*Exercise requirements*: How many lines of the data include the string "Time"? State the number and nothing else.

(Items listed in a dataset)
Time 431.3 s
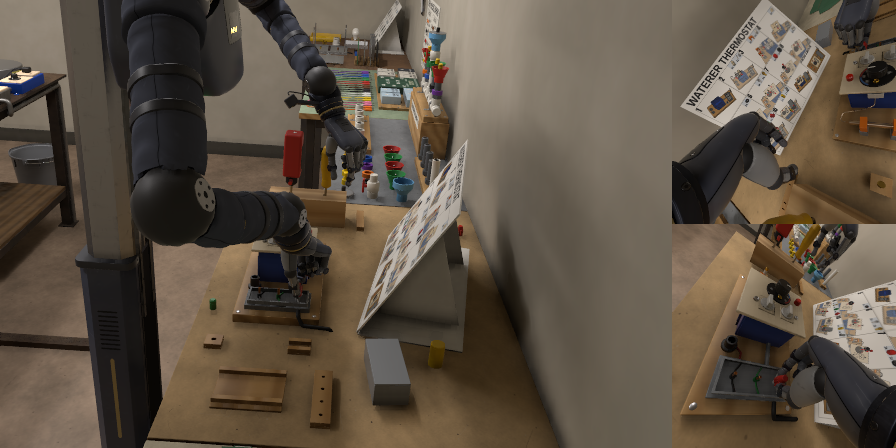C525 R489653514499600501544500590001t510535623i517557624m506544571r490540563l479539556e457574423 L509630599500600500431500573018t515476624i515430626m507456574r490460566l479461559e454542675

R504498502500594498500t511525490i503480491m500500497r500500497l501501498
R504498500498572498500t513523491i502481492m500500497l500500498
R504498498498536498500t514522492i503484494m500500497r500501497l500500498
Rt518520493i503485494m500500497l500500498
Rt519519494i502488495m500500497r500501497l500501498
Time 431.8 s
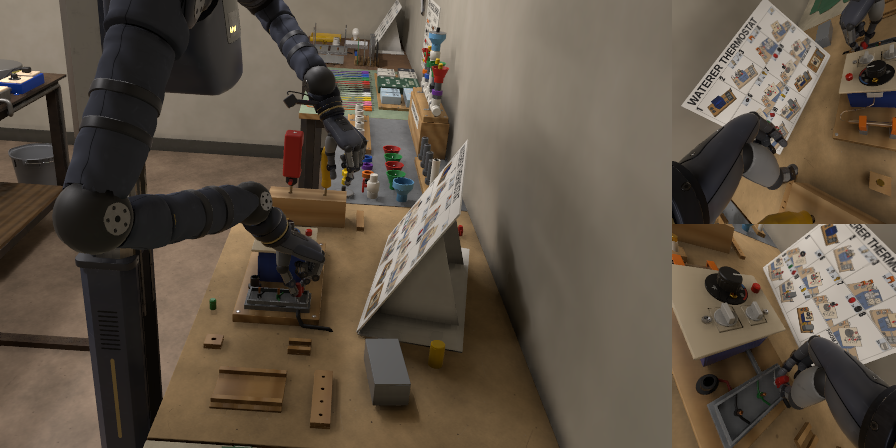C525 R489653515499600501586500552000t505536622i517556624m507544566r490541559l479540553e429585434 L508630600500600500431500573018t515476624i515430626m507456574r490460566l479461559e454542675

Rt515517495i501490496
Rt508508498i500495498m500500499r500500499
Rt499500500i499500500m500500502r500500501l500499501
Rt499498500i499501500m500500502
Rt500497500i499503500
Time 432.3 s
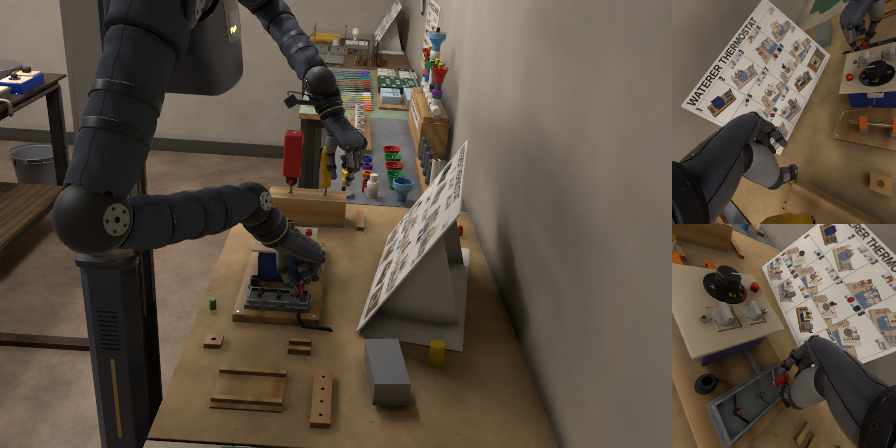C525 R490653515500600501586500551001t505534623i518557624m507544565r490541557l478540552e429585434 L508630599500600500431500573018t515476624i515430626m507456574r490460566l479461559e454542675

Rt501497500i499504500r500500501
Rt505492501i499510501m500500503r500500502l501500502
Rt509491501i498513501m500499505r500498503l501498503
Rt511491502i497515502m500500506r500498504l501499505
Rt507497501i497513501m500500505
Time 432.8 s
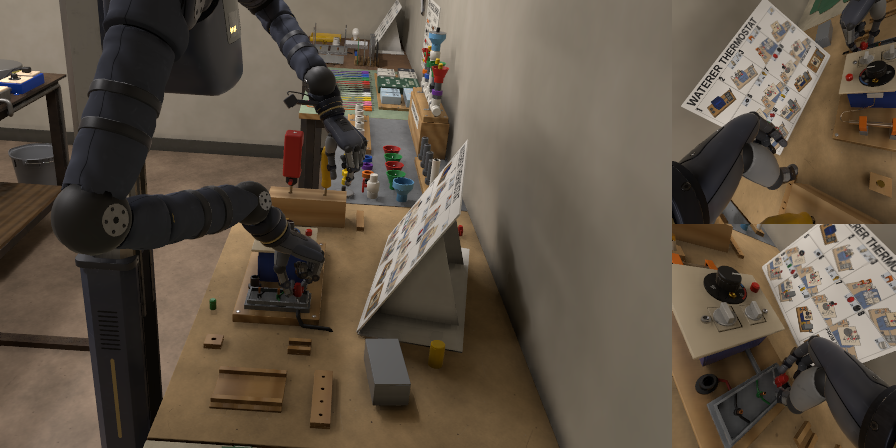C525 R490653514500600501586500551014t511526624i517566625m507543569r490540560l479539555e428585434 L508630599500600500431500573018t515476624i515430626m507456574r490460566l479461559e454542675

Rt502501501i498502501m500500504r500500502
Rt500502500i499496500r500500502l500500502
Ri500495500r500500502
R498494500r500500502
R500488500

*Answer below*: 4